I guess OpenAI couldn't train AdManagerGPT to ignore the client (except when it's time to renew), suggest more ad spend, and turn off any of the features that let you control your budget.
It makes sense to me.

You pay extra but you just plug in into a framework that already works.

It's also easier to drop the potato if it gets hot.

It's just surprising, since it's objectively better to own the platform, and the company has a mind boggling amount of money, and allegedly coding agents capable of 10xing developer output. Why would they not be able to do it in house? It shouldn't be a capacity or capability issue.

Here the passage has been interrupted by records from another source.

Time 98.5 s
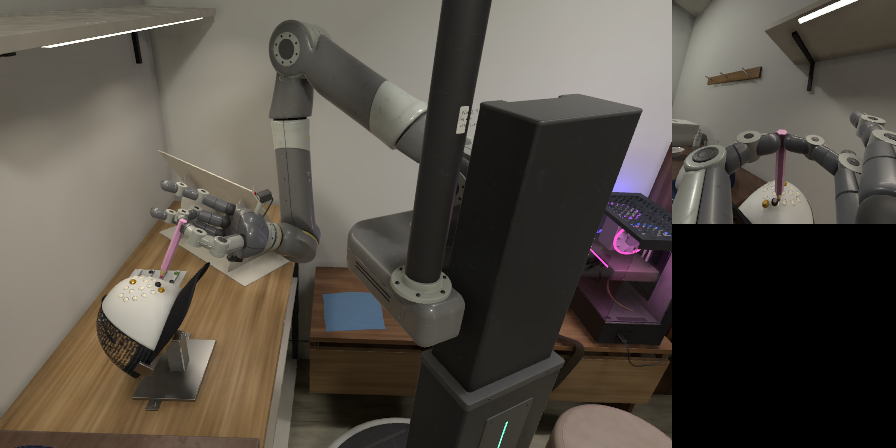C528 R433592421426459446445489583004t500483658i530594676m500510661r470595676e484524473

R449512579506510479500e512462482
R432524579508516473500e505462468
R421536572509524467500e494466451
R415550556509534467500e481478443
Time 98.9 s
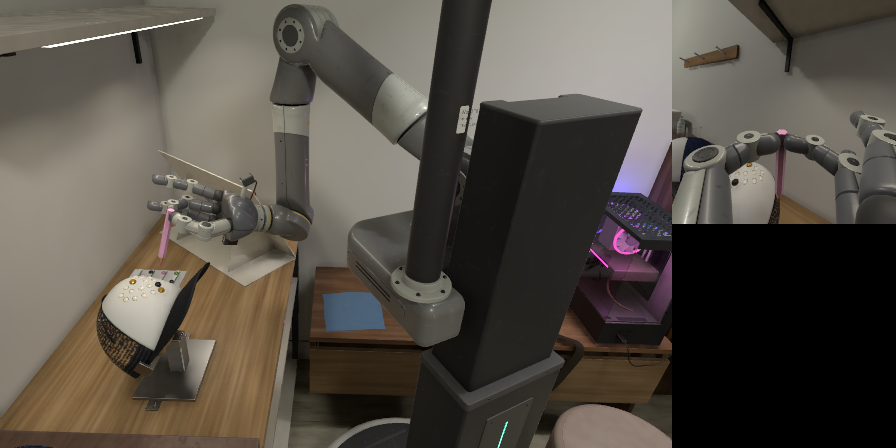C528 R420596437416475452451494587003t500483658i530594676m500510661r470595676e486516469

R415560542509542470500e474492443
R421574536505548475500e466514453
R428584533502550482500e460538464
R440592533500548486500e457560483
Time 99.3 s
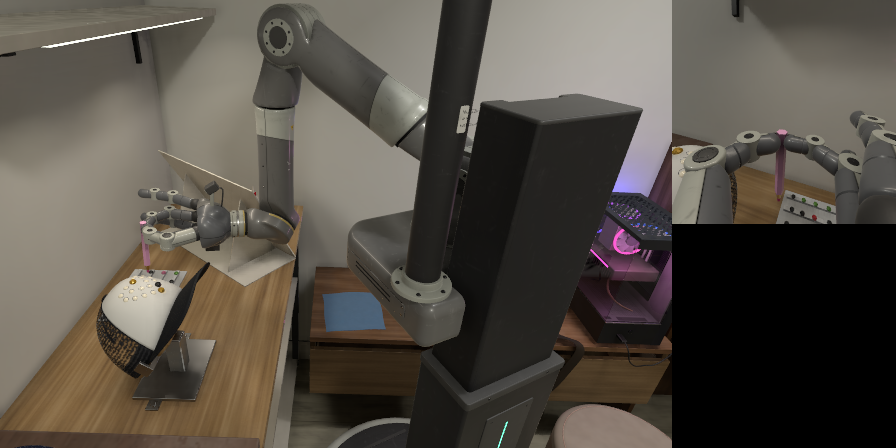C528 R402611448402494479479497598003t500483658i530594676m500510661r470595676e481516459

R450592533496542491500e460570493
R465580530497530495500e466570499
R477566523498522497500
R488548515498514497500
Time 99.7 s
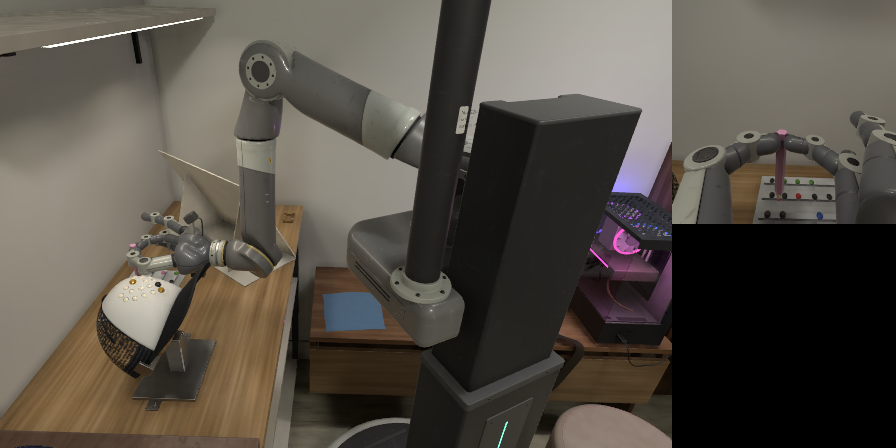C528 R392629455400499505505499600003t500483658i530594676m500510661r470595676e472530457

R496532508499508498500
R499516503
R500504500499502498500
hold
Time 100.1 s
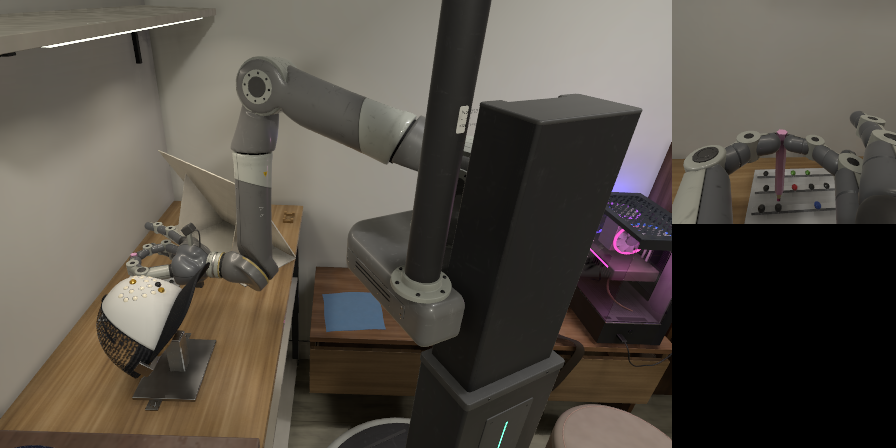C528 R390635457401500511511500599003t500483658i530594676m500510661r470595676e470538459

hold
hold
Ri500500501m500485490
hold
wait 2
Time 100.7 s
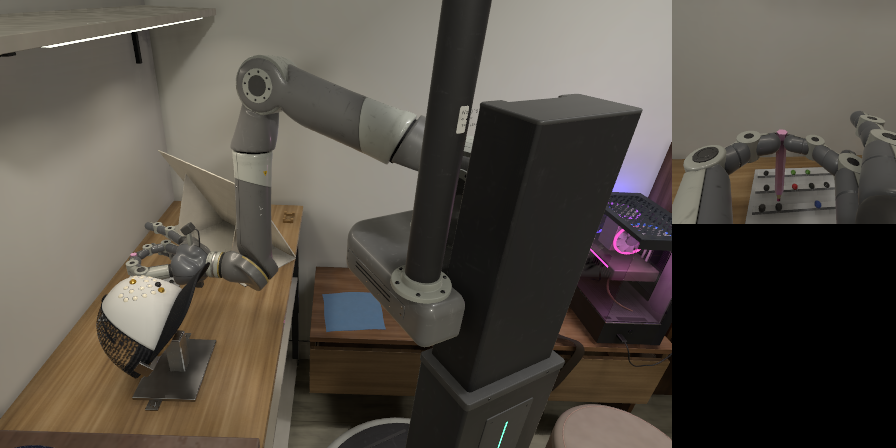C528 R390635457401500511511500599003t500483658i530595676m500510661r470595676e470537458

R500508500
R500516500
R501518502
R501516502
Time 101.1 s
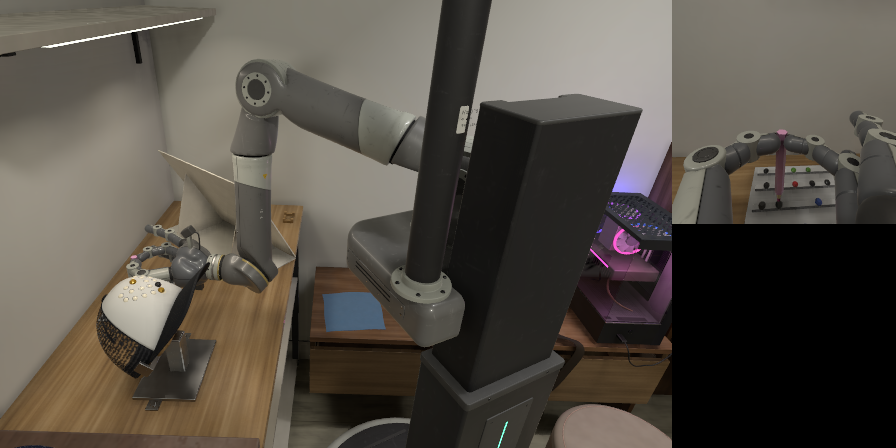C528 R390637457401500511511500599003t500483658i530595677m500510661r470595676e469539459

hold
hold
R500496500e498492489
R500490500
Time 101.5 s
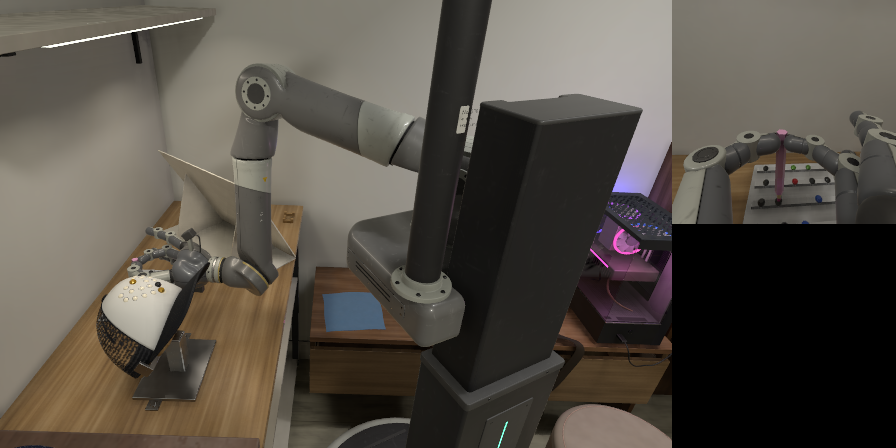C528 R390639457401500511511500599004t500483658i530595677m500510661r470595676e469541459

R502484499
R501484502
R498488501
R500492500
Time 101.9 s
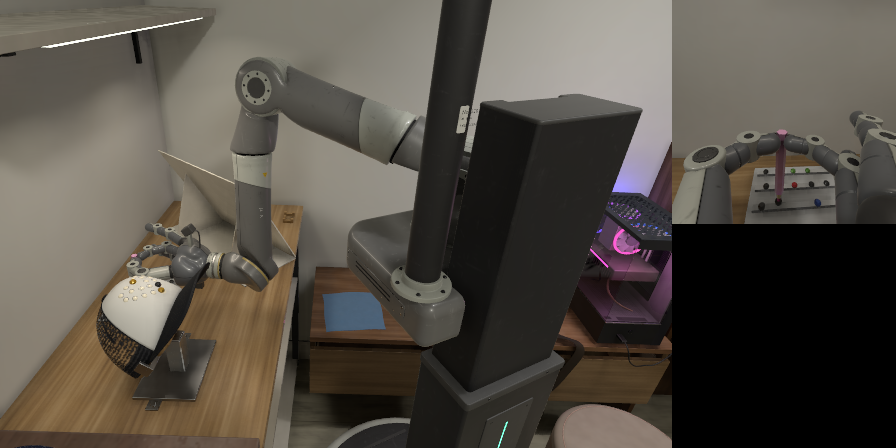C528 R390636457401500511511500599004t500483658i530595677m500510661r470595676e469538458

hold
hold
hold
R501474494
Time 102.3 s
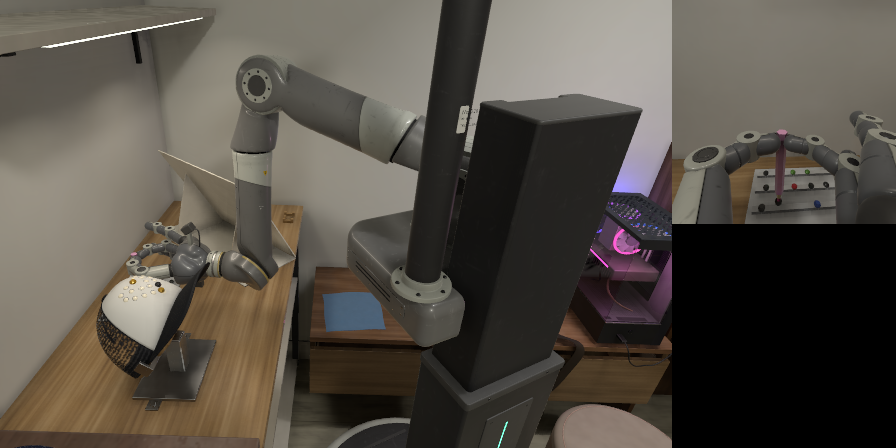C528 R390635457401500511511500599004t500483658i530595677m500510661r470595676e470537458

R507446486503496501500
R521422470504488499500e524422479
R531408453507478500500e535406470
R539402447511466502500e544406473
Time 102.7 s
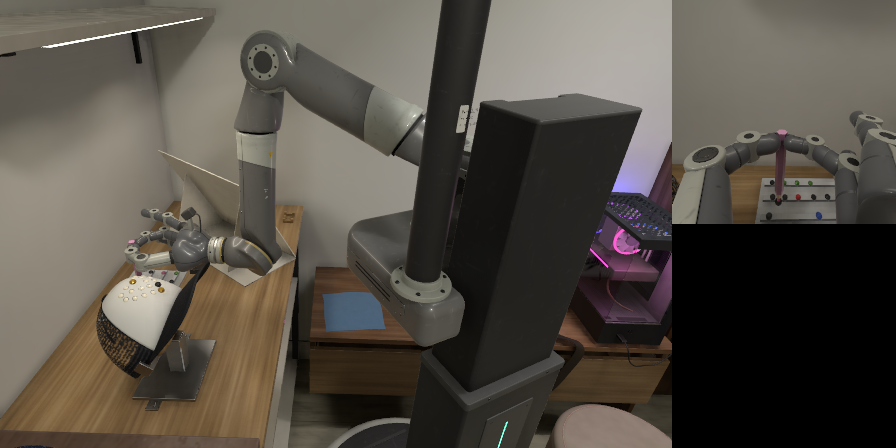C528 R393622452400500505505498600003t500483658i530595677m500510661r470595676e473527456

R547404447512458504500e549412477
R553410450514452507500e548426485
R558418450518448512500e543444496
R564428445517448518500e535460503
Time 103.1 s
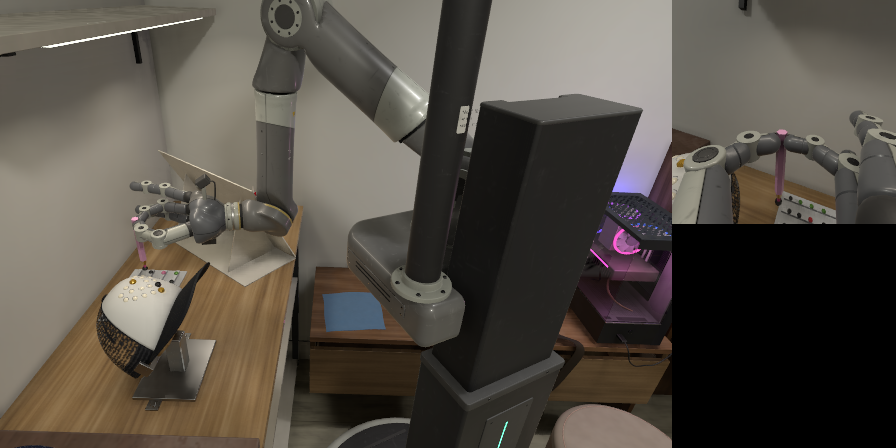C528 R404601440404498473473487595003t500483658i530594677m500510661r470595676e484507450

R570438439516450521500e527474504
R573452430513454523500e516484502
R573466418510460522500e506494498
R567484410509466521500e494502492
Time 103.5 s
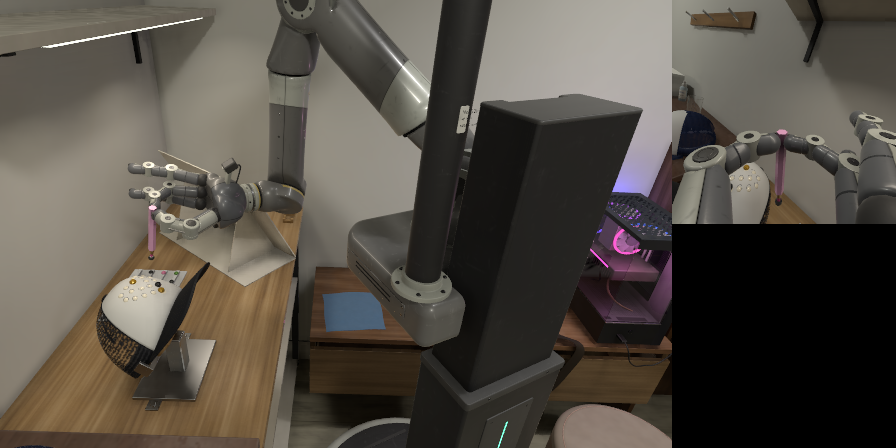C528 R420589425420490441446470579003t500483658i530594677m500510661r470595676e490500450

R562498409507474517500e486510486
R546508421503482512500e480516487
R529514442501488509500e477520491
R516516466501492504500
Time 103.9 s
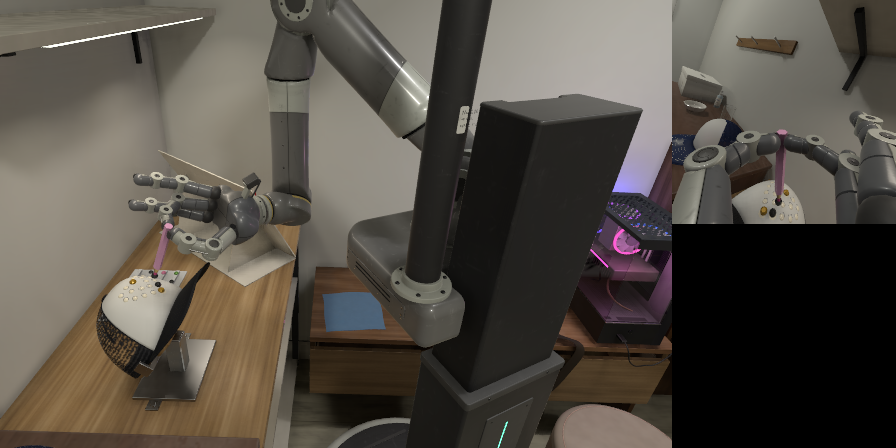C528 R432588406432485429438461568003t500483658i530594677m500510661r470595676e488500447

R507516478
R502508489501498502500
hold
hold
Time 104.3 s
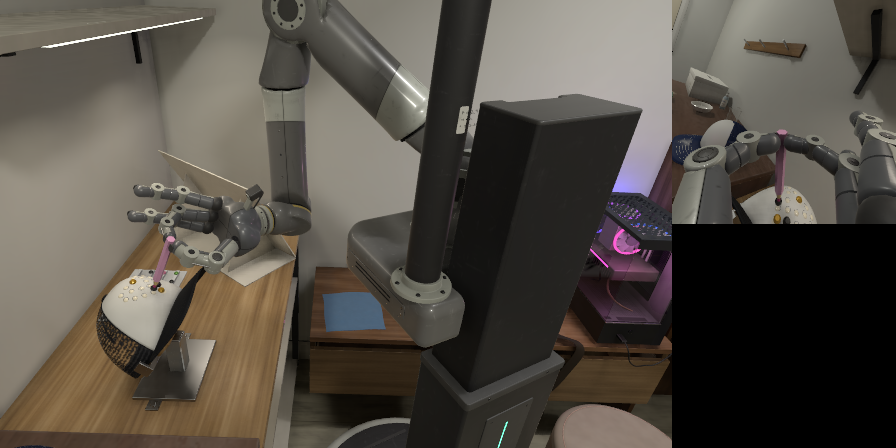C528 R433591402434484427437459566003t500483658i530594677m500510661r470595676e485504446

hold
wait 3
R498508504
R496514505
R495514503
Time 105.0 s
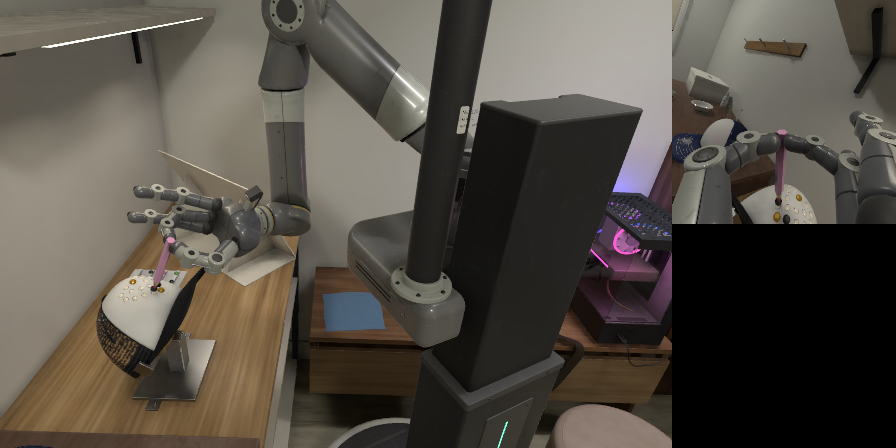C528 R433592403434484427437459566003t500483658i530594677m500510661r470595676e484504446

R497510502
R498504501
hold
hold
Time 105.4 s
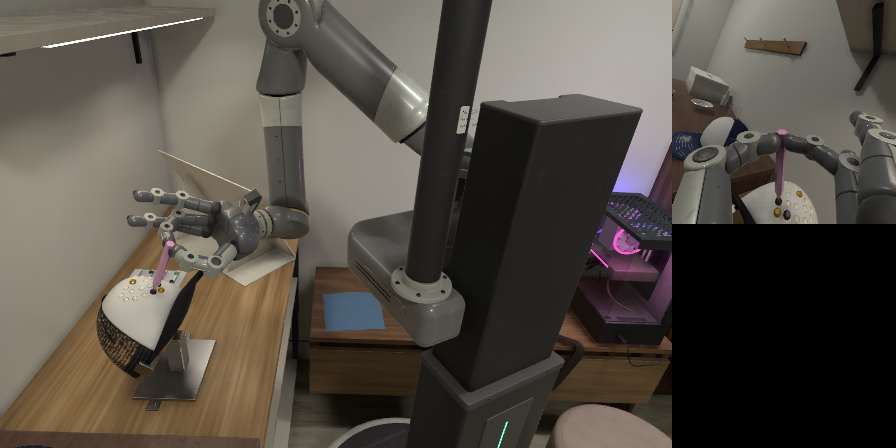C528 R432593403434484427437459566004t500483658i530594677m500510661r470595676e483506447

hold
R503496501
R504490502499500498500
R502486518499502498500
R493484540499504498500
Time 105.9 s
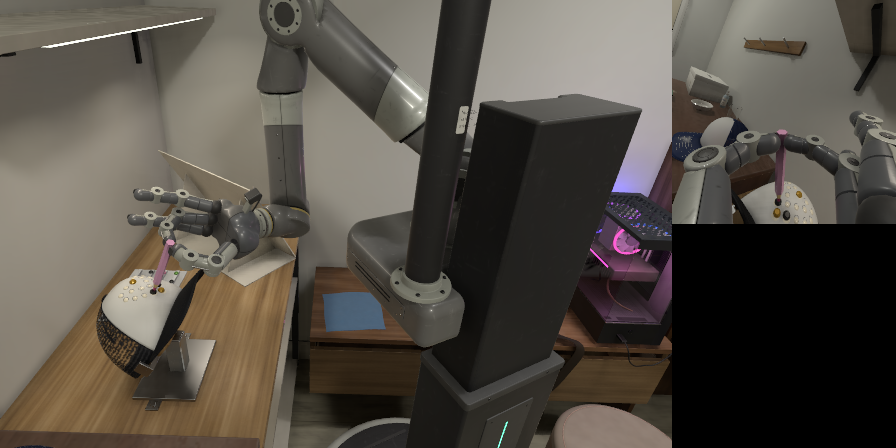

That makes me think it's just another higher level money game, and there will be some weird investments in which neither company does anything of material value in exchange except spin some number wheels.

I find it a good surprise. Signals they probably don't want to become an advertising company, which is what every other tech business ended up becoming. And that is not against having ads be a core revenue driver, like for companies in other sectors.
The missing part seems to be that they need infusions of money to keep this “business model” running a little longer. In this world if you want prompt money and lots of it, advertising is the way.
They're road mapping. Trying things out. Their entire current ad eco-system may change internally in a week.
why would you be surprised about this? its pretty obvious that execs give no fucks except for money.
They probably don't have the systems to do this themselves yet. They obviously will.
My guess is that three letter agencies will have access to this data and are requiring this partnership.
Three letter agencies are telling OpenAI to partner with a Toronto based ad platform?
Ad networks / information brokers in general would be too sweet of a prize to pass up. It’s a weak link in the chain, if they’re not exploiting it they’re not doing their jobs. Being foreign data is a bonus.